They estimate the monitoring at 90% in Galicia, which sources close to the entity lower to between 5 and 10%
Around a thousand Abanca workers have mobilized in A Coruña, in a protest called in Galicia by the CIG and ASCA unions, to demand measures to compensate for the “brutal loss of purchasing power since 2010”, as well as the opening of a negotiation for issues such as the reduction of working hours.
It was on a day of strike with a follow-up, according to the organizing centers, of 90%, while sources close to Abanca consulted by Europa Press have put it, based on the first data, “at 5% in some areas and in others between 10 and 15 percent.
With more updated data, they have placed this percentage between 5 and 10% while they have stressed that the entity “has been, is and will always be open to dialogue with workers.”
The protest in A Coruña started from the Obelisk to travel through different streets of the city and return to the same starting point, behind a main banner with the motto ‘For the maintenance of purchasing power, for the reduction and compliance with schedules. Against commercial pressure and harassment’.
‘Botas and Escotet owe us the CPI’ or ‘With Abanca’s cuts my salary is not enough’ were other banners that could be seen in a mobilization in which they proclaimed slogans such as ‘If prices rise, raise salaries’ or ‘Listen to Escotet, listen to Botas, we are cutting to the balls’, in reference to the president and the advisor of the entity.
DEMANDS
María Mosquera, secretary of the Savings Bank Union Alternative (ASCA), has stated that the objective of the mobilization has been to get Abanca “to sit down and negotiate.”
“Try to recover what we have lost for years since they have been publishing stratospheric profits when we have lost purchasing power of 25%.” “That, together with the bad work environment, the excessive pressure for objectives, the poor conciliation and the worst hours in the sector are reasons that make us ask that we sit down to fix this.”

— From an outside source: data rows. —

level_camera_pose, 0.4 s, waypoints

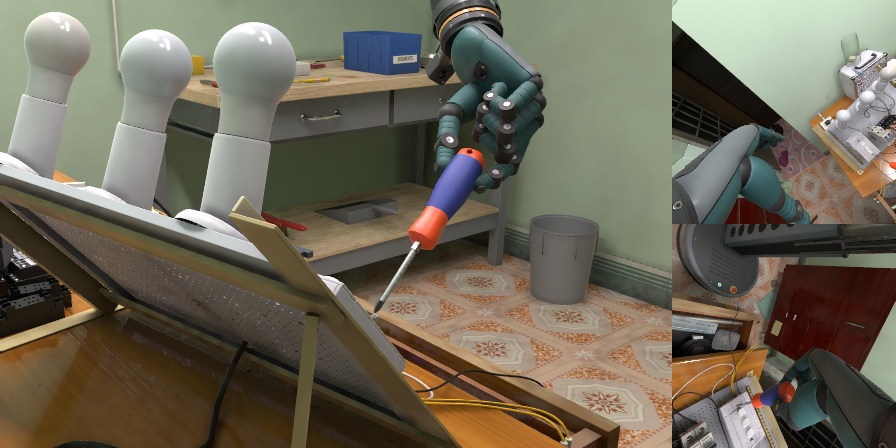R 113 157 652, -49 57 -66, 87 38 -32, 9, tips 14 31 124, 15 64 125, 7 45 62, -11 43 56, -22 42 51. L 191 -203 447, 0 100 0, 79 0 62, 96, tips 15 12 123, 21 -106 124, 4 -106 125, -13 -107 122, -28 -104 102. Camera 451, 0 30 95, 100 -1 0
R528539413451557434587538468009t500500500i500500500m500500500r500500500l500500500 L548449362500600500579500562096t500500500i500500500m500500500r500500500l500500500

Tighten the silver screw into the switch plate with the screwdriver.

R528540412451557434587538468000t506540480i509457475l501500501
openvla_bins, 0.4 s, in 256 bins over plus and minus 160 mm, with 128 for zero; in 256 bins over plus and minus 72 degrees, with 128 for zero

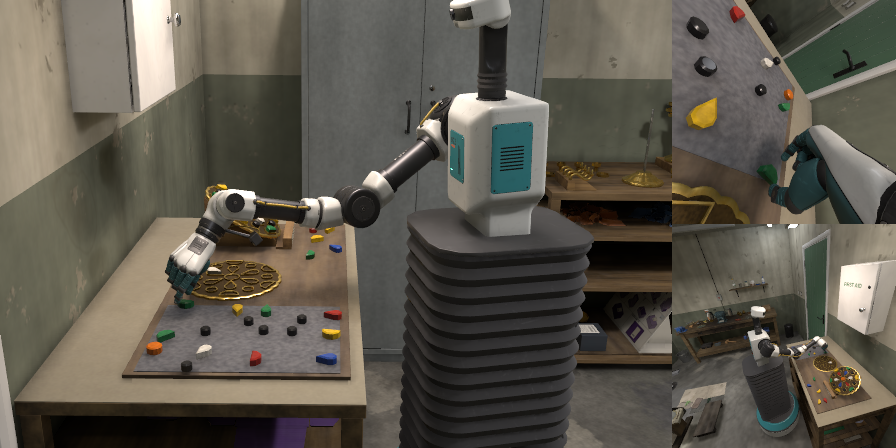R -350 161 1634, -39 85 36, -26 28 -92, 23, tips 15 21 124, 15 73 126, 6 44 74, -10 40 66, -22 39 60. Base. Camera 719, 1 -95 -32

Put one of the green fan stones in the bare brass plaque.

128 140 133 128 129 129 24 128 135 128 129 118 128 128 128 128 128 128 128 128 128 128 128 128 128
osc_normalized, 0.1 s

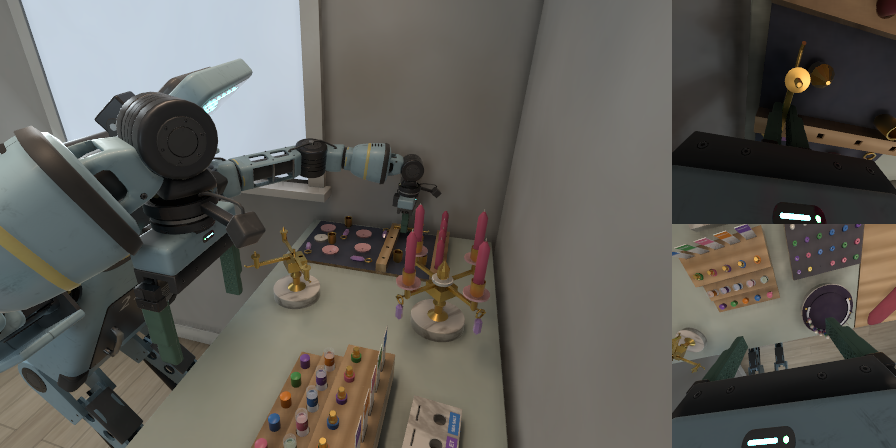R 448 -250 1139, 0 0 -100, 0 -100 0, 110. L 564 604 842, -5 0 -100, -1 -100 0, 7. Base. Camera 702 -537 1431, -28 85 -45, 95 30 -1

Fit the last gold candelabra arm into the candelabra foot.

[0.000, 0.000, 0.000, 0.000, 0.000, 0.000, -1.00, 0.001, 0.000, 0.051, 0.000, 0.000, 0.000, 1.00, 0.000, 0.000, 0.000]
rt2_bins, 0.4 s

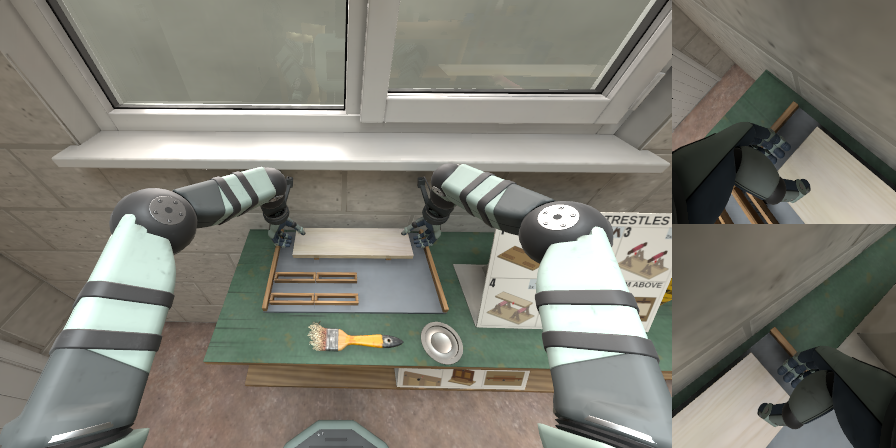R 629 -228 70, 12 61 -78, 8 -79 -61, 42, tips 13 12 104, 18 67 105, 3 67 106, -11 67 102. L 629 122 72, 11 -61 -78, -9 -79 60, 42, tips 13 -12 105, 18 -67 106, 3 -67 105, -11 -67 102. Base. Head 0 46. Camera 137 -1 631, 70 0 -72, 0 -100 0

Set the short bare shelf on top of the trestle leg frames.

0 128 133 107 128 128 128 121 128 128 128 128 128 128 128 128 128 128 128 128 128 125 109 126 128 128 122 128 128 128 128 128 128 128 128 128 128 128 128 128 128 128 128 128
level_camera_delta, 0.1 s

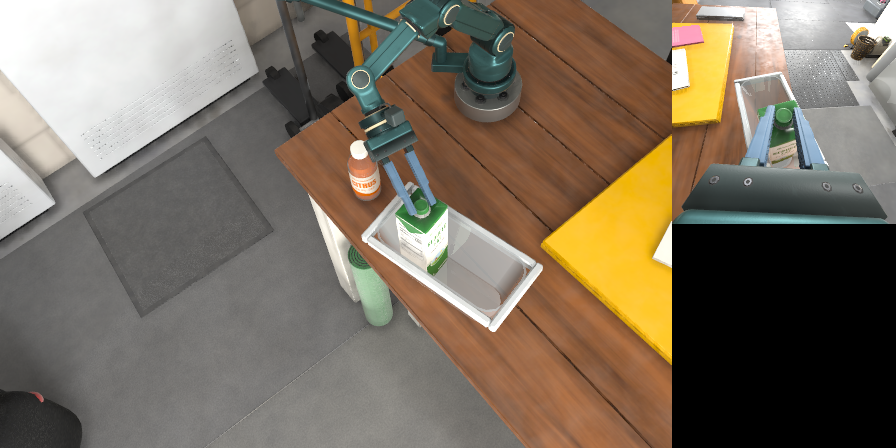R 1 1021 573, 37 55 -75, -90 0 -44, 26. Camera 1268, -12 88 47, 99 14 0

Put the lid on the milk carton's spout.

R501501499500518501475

For his part, Clodomiro Montero, union secretary of the CIG in Abanca, has stated that since 2010 they have had “employment regulation files one after another, not only were personnel fired but also working conditions were cut and hours were extended.” “.

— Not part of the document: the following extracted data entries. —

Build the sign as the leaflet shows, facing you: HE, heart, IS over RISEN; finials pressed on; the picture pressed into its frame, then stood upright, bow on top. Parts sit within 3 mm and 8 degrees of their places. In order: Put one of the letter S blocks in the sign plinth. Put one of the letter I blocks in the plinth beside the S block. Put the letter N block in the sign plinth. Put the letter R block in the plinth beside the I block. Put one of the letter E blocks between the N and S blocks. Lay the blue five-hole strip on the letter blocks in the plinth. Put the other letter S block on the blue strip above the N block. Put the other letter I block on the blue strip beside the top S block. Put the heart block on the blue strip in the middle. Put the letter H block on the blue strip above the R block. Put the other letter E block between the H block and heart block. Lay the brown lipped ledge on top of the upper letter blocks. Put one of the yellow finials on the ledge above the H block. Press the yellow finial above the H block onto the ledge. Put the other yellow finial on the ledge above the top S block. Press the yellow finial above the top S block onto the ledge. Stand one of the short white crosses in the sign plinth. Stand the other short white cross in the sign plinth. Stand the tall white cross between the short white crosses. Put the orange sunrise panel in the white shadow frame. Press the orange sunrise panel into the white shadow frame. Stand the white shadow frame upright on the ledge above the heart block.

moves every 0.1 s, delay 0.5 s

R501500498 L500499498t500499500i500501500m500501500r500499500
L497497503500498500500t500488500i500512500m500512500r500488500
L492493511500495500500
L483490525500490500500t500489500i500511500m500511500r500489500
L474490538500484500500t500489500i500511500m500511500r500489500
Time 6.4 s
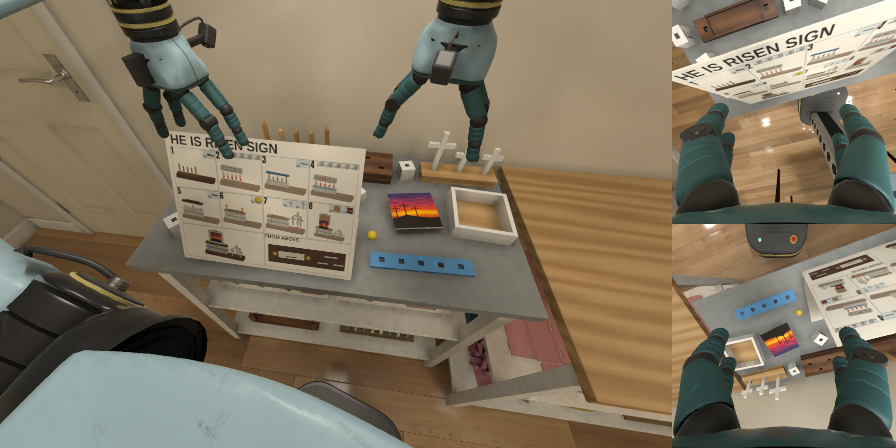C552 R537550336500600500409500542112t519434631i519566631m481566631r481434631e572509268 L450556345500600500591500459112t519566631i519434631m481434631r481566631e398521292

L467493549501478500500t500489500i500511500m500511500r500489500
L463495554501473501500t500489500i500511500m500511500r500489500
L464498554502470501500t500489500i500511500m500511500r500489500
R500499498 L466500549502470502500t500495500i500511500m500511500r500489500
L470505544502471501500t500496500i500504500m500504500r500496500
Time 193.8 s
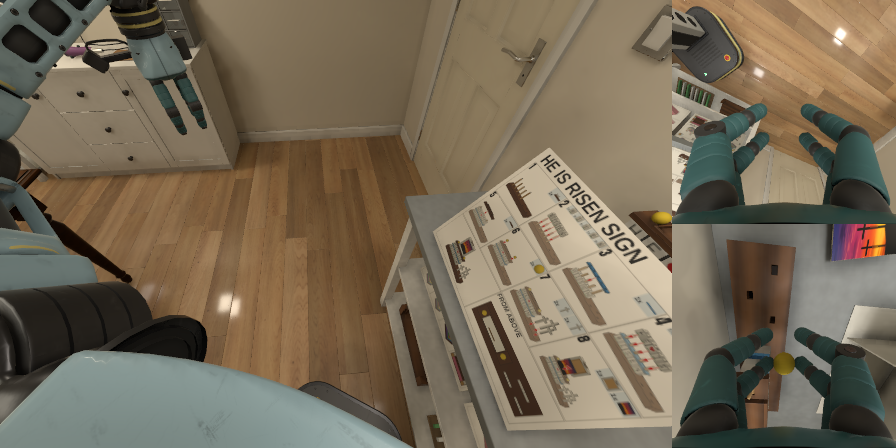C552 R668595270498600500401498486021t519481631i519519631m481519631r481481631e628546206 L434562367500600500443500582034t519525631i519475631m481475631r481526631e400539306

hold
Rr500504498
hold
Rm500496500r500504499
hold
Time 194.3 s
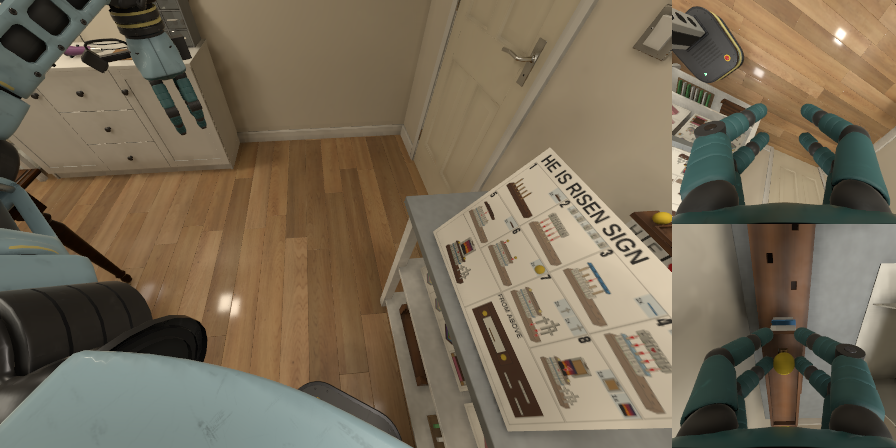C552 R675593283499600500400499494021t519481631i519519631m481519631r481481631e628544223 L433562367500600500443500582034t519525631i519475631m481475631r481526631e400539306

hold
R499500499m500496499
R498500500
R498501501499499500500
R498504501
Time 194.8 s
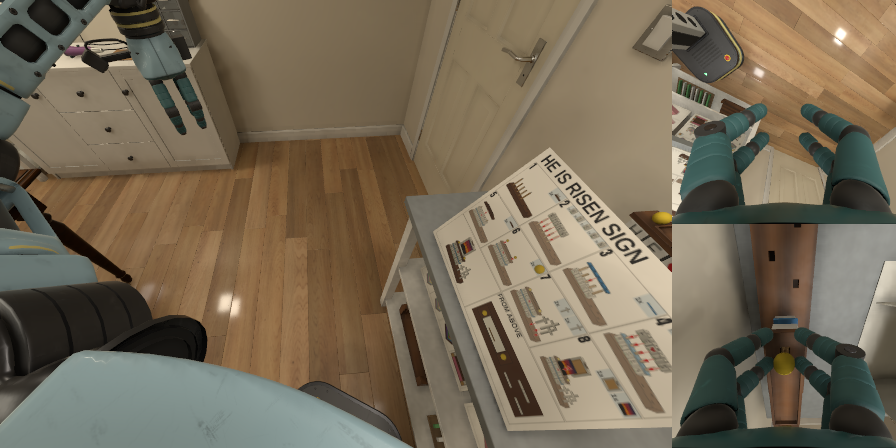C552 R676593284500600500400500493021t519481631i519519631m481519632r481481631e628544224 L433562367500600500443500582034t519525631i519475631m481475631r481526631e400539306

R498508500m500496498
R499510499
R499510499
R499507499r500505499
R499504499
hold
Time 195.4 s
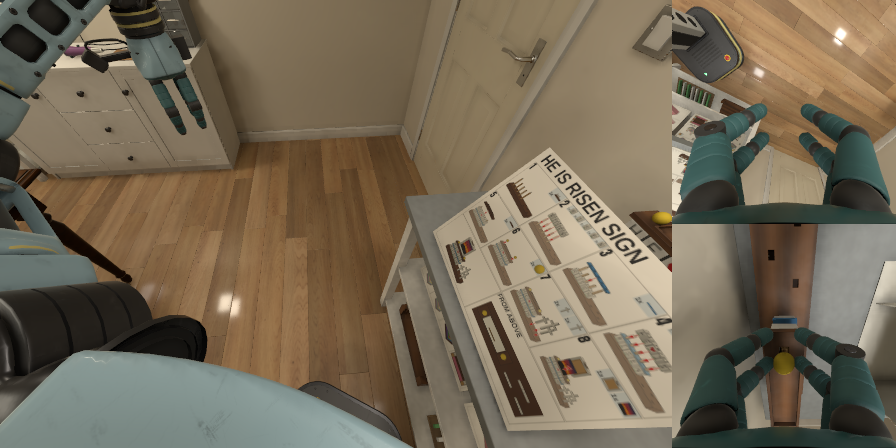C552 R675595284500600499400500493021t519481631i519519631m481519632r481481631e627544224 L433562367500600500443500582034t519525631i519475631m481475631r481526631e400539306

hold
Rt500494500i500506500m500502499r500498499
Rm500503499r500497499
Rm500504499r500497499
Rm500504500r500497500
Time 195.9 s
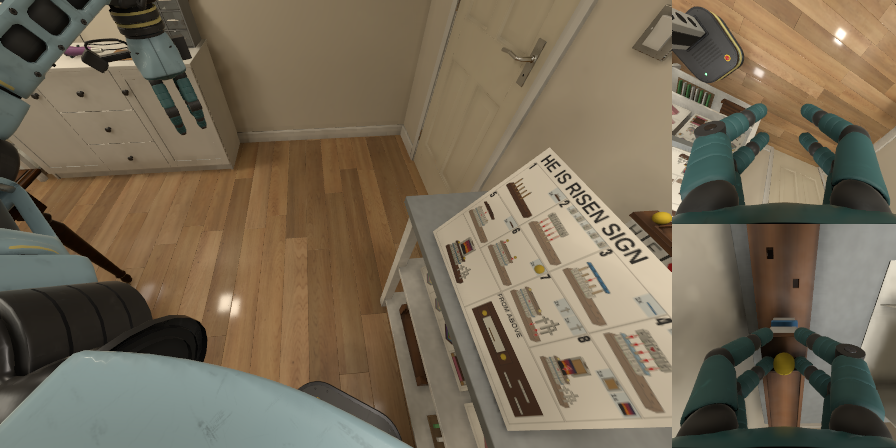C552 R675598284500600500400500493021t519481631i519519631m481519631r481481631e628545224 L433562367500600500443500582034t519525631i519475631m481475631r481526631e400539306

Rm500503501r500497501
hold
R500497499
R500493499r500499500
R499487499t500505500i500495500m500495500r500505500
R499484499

“The company has historic profits but we see how these cuts that were imposed on us do not want to reverse them.” He has also demanded more security in the offices in the face of “the wave of robberies”, specifically in Ourense. “There is no money but then there is for the offices that are closed due to the strike.”
Regarding the negotiation of the agreement of the old savings banks, “the only thing that affects us are salary cuts, not the rest,” said Montero.
Among other issues, and in a statement, the organizing unions criticize that Abanca had “profits in September of 429 million euros, tripling those of the previous year, but that it intends to maintain indefinitely the working conditions implemented through successive EREs.”
“NO INCIDENTS” IN THE ENTITY
Meanwhile, sources close to Abanca have indicated that it is a strike called “by two minority unions at a time when sectoral negotiations are taking place throughout Spain.”
“There have been no significant incidents in the entity’s activity or in its remote banking services,” they also stated.